The model trained with data of L2–4 allowed a precise estimation of the BMD of L1, with correlation coefficients between the BMDCNN and BMD derived from DXA of 0.810–0.839. Vertebral compression fractures occur commonly in the thoracolumbar junction area (T10–L2) [27]. Our model may have the potential to estimate the BMD of these vertebrae that are at high risk of compression fractures.

Some limitations should be acknowledged in this study. First, the design of our study was retrospective. Future prospective studies are necessary to consolidate our results. Second, we did not assess the relationship between the BMDCNN and fracture risk. Third, because contrast materials alter the CT number of the bone marrow as well as other abdominal tissues, our model, which was established by using unenhanced abdominal CT images as input data, cannot be applied to contrast-enhanced CT images. Fourth, although we used a single type of DXA machine, BMD measurements with DXA are not free from a reproducibility problem, which was reported to be instrument-related [28] or to be introduced by operators’ and subjects’ variability [29]. Fifth, our model cannot detect osteoporotic fracture on CT images. Whether osteoporotic fracture can be detected automatically with CNN on CT images or not needs to be assessed in future studies. Sixth, our result cannot be applied to patients with compression fracture because we excluded them from this study. However, it will not affect clinical management of them, because patients with fragility fracture can be diagnosed as osteoporosis without using BMD values [5]. Seventh, BMD values estimated by DXA is not necessarily equal to a true bone density measurement. Also, in identifying elderly who subsequently had a non-vertebral fracture, the sensitivity of DXA-determined osteoporosis was reportedly only 21–44% [30]. However, DXA is recommended by guidelines [3,4,5] and is most widely used to estimate BMD. Finally, our model was found to estimate the BMD of other vertebrae that were not included in the training.
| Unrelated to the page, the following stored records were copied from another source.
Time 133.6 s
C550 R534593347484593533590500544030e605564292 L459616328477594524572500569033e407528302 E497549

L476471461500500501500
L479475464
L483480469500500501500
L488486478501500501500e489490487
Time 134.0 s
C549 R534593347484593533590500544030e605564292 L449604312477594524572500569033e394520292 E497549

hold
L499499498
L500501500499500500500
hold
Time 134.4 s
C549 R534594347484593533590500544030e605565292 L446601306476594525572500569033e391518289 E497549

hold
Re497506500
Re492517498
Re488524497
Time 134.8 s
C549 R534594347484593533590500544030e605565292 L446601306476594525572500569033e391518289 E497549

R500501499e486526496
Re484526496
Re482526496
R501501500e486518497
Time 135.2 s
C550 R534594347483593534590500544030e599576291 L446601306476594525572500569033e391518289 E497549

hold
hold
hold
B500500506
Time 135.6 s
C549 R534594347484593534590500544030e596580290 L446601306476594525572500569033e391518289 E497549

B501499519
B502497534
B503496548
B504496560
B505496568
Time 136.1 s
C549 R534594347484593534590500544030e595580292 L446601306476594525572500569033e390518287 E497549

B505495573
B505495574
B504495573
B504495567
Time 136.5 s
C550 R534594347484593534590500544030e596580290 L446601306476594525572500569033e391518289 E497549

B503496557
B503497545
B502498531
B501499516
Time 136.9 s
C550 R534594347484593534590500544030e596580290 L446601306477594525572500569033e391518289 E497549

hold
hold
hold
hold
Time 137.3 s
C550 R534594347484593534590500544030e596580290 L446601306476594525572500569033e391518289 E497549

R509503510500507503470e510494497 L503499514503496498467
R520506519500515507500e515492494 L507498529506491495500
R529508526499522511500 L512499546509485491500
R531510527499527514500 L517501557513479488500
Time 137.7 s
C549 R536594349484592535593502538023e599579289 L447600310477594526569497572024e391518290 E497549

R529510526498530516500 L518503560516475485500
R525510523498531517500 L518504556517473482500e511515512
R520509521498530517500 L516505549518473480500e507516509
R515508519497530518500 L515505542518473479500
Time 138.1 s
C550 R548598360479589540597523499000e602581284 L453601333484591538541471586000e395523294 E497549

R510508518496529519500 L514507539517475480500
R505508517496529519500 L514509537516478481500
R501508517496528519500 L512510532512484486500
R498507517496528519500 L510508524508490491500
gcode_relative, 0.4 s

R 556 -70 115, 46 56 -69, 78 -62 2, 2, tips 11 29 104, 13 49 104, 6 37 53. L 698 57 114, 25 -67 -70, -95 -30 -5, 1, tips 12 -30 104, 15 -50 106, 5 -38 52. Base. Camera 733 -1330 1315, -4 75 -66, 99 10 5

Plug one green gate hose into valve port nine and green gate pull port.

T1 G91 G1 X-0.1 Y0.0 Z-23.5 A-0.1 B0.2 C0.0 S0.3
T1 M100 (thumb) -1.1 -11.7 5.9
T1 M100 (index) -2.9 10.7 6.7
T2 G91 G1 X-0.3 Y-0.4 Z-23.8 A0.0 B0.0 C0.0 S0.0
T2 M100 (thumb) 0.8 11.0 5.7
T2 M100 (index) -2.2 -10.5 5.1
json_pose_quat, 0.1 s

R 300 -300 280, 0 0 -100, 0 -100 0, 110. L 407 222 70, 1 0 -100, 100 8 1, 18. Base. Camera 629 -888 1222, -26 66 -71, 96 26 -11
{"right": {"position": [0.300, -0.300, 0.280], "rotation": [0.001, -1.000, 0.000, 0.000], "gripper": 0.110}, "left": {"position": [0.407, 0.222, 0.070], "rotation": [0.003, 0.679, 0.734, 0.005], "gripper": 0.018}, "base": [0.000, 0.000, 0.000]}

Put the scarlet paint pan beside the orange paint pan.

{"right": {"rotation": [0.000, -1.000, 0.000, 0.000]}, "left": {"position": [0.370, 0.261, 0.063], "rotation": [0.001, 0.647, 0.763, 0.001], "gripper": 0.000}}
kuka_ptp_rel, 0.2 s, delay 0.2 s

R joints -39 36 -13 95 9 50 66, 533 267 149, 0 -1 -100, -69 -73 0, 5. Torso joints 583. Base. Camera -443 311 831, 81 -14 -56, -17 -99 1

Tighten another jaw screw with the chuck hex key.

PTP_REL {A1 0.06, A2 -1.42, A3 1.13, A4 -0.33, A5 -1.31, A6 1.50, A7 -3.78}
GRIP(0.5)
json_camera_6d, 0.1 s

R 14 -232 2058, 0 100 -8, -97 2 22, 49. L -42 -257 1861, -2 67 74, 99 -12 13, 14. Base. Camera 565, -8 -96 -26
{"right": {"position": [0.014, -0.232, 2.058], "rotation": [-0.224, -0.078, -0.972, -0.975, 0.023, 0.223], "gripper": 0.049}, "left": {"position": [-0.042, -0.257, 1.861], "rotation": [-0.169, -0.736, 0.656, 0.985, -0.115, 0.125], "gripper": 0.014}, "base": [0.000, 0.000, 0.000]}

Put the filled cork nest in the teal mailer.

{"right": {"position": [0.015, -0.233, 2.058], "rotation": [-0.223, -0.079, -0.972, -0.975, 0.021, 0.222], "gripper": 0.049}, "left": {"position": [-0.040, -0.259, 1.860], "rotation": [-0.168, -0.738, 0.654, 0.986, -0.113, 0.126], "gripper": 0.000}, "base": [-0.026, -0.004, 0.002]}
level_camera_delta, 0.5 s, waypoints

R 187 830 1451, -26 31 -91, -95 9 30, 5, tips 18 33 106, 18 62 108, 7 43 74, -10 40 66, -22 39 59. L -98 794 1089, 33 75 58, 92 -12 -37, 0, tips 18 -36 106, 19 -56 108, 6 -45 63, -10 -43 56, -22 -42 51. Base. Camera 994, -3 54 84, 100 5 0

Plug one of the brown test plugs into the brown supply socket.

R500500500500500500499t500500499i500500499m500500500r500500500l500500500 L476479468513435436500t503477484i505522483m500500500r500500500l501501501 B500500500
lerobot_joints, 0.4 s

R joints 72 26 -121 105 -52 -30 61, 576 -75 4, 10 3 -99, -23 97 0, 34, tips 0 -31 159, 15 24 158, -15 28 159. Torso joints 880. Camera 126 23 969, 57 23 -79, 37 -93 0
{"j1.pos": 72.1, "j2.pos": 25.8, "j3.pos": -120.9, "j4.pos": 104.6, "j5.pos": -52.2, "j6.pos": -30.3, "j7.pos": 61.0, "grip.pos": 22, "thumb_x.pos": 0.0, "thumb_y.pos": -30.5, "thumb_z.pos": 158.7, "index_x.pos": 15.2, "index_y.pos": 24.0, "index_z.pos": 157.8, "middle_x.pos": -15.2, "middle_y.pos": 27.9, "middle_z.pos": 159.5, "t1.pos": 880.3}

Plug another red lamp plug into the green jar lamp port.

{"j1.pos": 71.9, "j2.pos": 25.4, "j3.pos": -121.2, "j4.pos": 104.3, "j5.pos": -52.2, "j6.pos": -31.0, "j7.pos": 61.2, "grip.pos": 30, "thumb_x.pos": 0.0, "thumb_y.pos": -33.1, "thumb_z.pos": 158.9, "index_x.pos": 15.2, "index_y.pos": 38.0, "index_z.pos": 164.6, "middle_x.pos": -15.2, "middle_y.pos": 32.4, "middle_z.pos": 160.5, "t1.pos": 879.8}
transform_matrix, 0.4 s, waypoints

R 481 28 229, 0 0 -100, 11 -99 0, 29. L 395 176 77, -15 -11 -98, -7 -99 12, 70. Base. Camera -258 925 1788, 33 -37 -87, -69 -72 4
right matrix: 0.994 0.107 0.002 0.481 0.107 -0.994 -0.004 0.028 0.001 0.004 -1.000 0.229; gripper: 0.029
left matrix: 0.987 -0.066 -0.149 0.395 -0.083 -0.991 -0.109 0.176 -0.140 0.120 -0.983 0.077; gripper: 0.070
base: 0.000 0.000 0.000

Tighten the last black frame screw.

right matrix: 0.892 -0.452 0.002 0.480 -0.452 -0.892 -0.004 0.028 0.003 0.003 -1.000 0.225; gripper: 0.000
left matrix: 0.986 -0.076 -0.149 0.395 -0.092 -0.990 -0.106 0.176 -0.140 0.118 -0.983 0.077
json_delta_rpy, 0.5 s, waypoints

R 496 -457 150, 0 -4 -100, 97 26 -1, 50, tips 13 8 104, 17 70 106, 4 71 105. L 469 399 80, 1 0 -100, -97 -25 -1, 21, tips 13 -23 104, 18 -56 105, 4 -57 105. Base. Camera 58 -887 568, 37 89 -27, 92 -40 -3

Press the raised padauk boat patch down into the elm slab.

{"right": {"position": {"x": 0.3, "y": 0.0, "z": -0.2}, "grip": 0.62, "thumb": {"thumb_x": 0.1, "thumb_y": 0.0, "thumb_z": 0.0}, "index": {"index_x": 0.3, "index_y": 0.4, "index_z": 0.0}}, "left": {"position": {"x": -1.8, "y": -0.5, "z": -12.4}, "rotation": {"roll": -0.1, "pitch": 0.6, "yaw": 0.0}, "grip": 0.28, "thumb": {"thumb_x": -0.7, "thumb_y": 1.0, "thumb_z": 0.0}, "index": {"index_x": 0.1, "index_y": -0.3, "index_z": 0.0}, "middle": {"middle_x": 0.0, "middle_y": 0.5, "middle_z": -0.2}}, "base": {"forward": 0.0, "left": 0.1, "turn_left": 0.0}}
However, as we did not investigate the correlation of thoracic vertebrae, further investigation will be required to evaluate them.

In conclusion, by applying deep learning with a CNN, the BMD can be estimated from unenhanced abdominal CT images. There would be a possibility that osteoporosis is diagnosed with higher performance by using BMDCNN values than CT values of the lumbar vertebrae; however, future prospective studies including a large number of patients would be required to consolidate this finding.